Although it's an easy, beautiful, and relatively flat trail overall, the Naugatuck-to-western-outskirts-of-Naugatuck part of the Larkin Bridle trail is a little more challenging, isolated, and wild, whereas the west-of-Naugatuck to Southbury part of Larkin Bridle is wider, flatter, and more accessible.
Personally, I am not big on technical/single track bike riding, so I experimented with Larkin Bridle until I found just the right section to become my regular ride. For me, that's definitely the flatter, wider, less technical portion. These coordinates (41.474814, -73.117086) will take you to a very quiet, non-residential road with a turnout that allows for three or four cars to park in front of the wide gate that marks the path. (There's a marshy pond nearby where you might hear ducks quacking.) This is the point on Larkin Bridle where it become an excellent trail not only for comfort-minded fitness bike riders like me, but also a great walking path, especially for my dad, who is older.
From the coordinates above to Southbury it is about 5.5 miles, one way. You'll be on a wide path with a mix of hard pack dirt and gravel. Very easy and flat, unless it's been raining for a few days, in which case some parts can get a bit muddy. Overall, this part of the path is shady and well maintained with beautiful, tall trees, occasional bodies of water, and interesting rock formations. Just gorgeous! On this part of the trail, you can relax and pass people easily. Would be wonderful for a post-Thanksgiving dinner walk or a ramble with the dog. The Naugatuck-to-western-outskirts of Naugatuck portion of Larkin Bridle, by contrast, while still very doable on a bike, is much more weedy, woodsy, and rocky, with brief portions that have very steep ups-and-downs near road crossings. For a more relaxing experience, I recommend the west-of-Naugatuck to Southbury portion, starting at the coordinates above and heading toward Southbury.
Rode Plainville CT to CT/MA border. Northern section. I like that you go through many towns on the lower half then out in the country from Simsbury north. Beautiful scenery. Paved the whole way, some sections with roots coming through.

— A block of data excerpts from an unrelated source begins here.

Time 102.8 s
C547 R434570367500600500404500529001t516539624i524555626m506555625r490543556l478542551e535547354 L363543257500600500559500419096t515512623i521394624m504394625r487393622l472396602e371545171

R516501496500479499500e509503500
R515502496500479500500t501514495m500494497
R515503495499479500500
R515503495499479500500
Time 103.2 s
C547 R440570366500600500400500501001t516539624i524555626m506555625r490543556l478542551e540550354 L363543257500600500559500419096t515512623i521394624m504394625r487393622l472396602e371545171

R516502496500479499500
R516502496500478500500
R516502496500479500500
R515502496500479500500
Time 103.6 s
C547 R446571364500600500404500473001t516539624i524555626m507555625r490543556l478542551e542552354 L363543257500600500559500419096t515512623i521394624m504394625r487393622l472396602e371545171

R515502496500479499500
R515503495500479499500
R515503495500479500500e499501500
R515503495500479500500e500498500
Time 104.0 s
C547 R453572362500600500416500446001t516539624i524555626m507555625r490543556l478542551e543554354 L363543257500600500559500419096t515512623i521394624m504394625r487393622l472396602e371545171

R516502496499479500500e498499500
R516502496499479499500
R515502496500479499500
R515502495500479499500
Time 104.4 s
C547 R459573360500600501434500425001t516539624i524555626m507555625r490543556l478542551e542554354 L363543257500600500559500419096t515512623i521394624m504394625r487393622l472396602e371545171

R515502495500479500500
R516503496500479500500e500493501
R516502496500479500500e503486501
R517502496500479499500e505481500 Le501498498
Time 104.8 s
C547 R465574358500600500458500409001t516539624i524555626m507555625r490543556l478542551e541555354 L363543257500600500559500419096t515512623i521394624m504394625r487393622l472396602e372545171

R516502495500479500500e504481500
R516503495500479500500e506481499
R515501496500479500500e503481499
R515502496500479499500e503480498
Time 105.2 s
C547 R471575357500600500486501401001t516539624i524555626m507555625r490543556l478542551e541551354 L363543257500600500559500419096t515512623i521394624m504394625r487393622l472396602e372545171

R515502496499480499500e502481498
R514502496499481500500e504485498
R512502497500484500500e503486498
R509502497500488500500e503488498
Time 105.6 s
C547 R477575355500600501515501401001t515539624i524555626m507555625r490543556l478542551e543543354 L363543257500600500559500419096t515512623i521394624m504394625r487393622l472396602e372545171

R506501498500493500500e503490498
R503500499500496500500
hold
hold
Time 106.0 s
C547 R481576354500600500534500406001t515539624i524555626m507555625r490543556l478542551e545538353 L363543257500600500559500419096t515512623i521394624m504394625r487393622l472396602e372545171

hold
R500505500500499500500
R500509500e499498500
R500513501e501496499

While the portion along the River is nice. The upper half from Simbury to Canton is terrible. Mostly on road, 10% grades, poorly marked. We had to use rail to trails app and use GPS so we did not get lost. I’d rate it one star but the Canton to Farmington section is nicer. Stick with the Farmington Canal Trail only if your visiting from out of town like we were.
Paved trail, it’s clean, 10+ miles long. Well maintained. Great views and you may see turkeys, deer and ground hogs/ gofer not sure what they were. There are bugs out that will hit you in the face and stick to your body will riding
The trail is so boring only 1 biker in the entire trail
Very nice fully paved trail. Saw some gophers and deer along the way. Maybe an eagle too but not sure. Might have been a hawk or a vulture. Parked at senior center as recommended in the trail information section.
I went to ride this trail for the first time from New York State. It was fair at best. It’s probably fine for folks who live there and know where to go when the actual trail ends. Being it was my first ride there, I could have used a couple of signs to direct me in the right direction. I got to Collinsville and had no idea where I was going. Finally gave up and went back. It could use a little maintenance along the River where the tree roots break through the pavement. Not impressed.